Je n'ai jamais eu d'inconvénients avec les Argentins parce que lorsque vous êtes un immigrant, vous n'avez pas à être fier, vous savez que vous êtes dans la maison d'autres personnes. Au contraire, il faut respecter les gens, et si on les respecte, on est respecté. Je n'ai jamais eu de problèmes, aucun d'entre nous, pas même l'oncle Gostino, l'oncle Nello. Nous n'avons jamais eu de problèmes. Même pas avec les travailleurs. J'ai toujours eu des Argentins avec moi, mais je n'ai jamais manqué de respect à personne. 

     Avez-vous des enfants nés en Argentine ? 
En Argentine, j'en ai deux : Mme María Catalina et Gian Carlo Ruggeri. 

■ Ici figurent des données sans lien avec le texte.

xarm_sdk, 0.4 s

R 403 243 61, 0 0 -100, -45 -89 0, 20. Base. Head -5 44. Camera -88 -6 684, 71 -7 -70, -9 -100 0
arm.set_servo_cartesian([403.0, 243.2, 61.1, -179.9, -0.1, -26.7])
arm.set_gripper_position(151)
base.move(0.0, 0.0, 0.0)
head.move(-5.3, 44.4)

     Et quelle relation ont-ils avec l'Italie ? Ils connaissent la langue, les histoires...
La fille, je suis contente parce que chaque fois que je suis allée en Italie, je n'ai pas fait de propagande du genre : mon pays est le meilleur du monde ; pourquoi donc, si vous êtes si bien lotis, êtes-vous venus ici ? 
Cependant, lorsque sa petite-fille est arrivée à l'âge de quinze ans, elles sont allées en Italie avec ma fille et lorsqu'elle est revenue, j'ai été très contente parce qu'elle était très heureuse de voir les lieux où l'on était né, ce à quoi je ne lui avais jamais accordé d'importance. Alors que son fils n'est toujours pas parti. 

     Êtes-vous retourné en Italie à plusieurs reprises ?
Et souvent non. Je suis retourné en Italie quatre fois. Et maintenant, je veux y aller encore une fois, mais espérons-le bien. 

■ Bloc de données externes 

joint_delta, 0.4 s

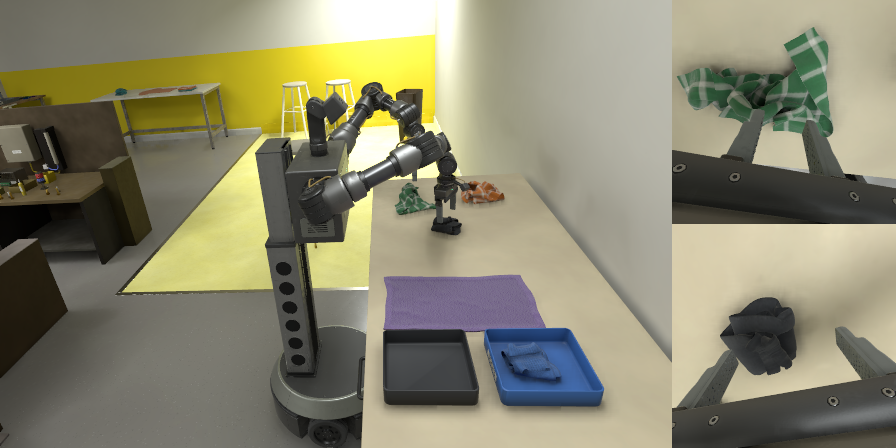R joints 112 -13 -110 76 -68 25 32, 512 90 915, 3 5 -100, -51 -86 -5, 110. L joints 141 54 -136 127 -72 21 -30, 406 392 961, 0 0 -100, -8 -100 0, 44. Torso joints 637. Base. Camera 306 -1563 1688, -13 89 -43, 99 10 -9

     Et quand êtes-vous retourné en Italie pour la première fois ?
La première fois que je suis revenu en Italie, cela faisait 14 ans que j'étais là. J'y suis allé en 1966, puis en 1980, en 1986 et en 1992. Et maintenant, je peux, après 12 ans de plus. 

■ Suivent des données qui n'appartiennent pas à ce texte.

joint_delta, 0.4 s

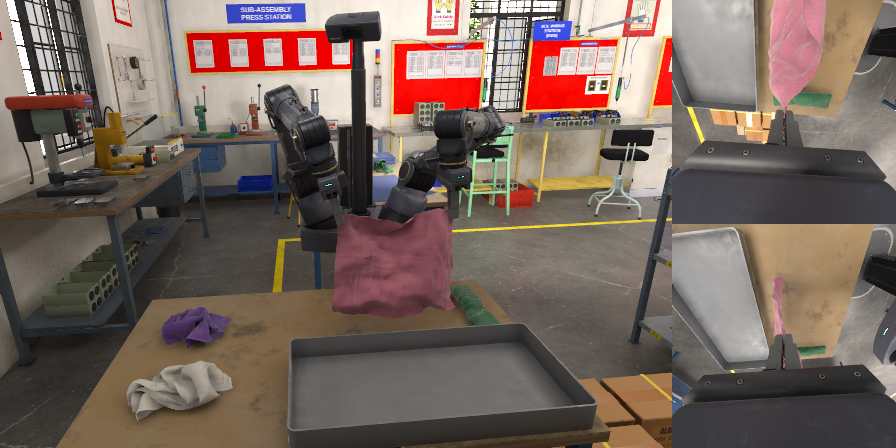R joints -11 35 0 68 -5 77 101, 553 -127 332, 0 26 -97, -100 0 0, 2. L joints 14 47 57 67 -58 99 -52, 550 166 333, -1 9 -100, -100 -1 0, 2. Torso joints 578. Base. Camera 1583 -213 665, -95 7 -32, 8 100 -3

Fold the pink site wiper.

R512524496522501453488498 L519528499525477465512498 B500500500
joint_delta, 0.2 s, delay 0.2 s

     Qu'est-ce qui vous a le plus impressionné lors de votre retour en Italie ? 
Quand on rentre en Italie, on le ressent, mais que peut-on faire ? C'est pour cela que j'ai tant fait, tant fait pour faire partir mes enfants d'ici ; parce qu'il faut savoir qu'être immigré fait toujours souffrir, parce que le lieu où l'on naît, même s'il est laid, est toujours beau. 
Je ne peux pas me plaindre de l'Argentine parce que, grâce à Dieu, j'ai créé un foyer pour mes deux fils, j'ai créé un foyer pour moi. J'ai construit des hangars, du matériel pour mon travail, que j'ai toujours. Ce dont je me plains en Argentine, c'est qu'après avoir travaillé 50 ans sur cette terre, maintenant que l'on devrait avoir une pension, que l'on pourrait s'en sortir sans rien faire, on se bat pour maintenir le peu de capital qui nous reste. On s'active pour pouvoir payer les choses, pour pouvoir payer tous les impôts. Ça ne devrait pas être comme ça parce que quand on a travaillé toute sa vie, on devrait déjà être bien loti, alors qu'ici, la politique a toujours reculé.